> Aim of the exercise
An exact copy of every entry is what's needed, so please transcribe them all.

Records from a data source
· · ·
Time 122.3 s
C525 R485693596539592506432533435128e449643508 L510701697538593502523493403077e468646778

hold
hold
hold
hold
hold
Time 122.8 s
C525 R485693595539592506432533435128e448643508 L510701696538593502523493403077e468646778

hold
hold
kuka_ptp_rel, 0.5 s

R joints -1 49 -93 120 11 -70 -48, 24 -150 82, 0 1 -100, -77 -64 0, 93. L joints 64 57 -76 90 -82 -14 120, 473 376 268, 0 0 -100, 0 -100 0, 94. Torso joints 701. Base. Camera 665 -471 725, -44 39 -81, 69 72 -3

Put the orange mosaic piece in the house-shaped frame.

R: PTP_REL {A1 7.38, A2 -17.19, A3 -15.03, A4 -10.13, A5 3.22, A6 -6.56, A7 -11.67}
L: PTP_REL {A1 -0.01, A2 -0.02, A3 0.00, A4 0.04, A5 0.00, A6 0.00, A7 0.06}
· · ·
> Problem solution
Time 122.3 s
C525 R485693596539592506432533435128e449643508 L510701697538593502523493403077e468646778

hold
hold
hold
hold
hold
Time 122.8 s
C525 R485693595539592506432533435128e448643508 L510701696538593502523493403077e468646778

hold
hold
kuka_ptp_rel, 0.5 s

R joints -1 49 -93 120 11 -70 -48, 24 -150 82, 0 1 -100, -77 -64 0, 93. L joints 64 57 -76 90 -82 -14 120, 473 376 268, 0 0 -100, 0 -100 0, 94. Torso joints 701. Base. Camera 665 -471 725, -44 39 -81, 69 72 -3

Put the orange mosaic piece in the house-shaped frame.

R: PTP_REL {A1 7.38, A2 -17.19, A3 -15.03, A4 -10.13, A5 3.22, A6 -6.56, A7 -11.67}
L: PTP_REL {A1 -0.01, A2 -0.02, A3 0.00, A4 0.04, A5 0.00, A6 0.00, A7 0.06}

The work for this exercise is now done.